Member of Bangladesh Parliament

Personal details
- Born: 1925
- Died: 1 April 2007 (aged 81–82)
- Political party: Bangladesh Awami League

= Shahjada Abdul Malek Khan =

Bangladeshi politician

Shahzada Abdul Malek Khan (শাহজাদা আবদুল মালেক খান, 1925 – 1 April 2007) was a Bangladesh Awami League politician and a member of parliament for Patuakhali-2.

==Early life and family==
Khan was born in 1925, to a Bengali Muslim political zamindar family known as the Khans of Kaunia based in Betagi which was under the Backergunge District of the Bengal Presidency. The family trace their origins to Qutub Khan, a soldier of Shah Shuja's army, who settled in Kaunia and was given the malikana of Buzurg-Umedpur Taluq.

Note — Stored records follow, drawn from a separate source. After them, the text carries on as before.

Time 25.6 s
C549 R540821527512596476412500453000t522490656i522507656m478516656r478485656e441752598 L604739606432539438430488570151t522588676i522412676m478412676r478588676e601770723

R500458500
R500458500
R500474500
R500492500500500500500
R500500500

His father, Abi Abdullah Khan Chan Miah, was the founder of the Kaunia zamindar estate and member of the Bengal Legislative Council. His paternal uncle, Abdur Rahman Khan, was a member of the Bengal Legislative Assembly.

==Career==
Khan was elected to parliament from Patuakhali-2 as a Bangladesh Awami League candidate in 1973. He served as the State Minister of Industries in the second Sheikh Mujibur Rahman cabinet.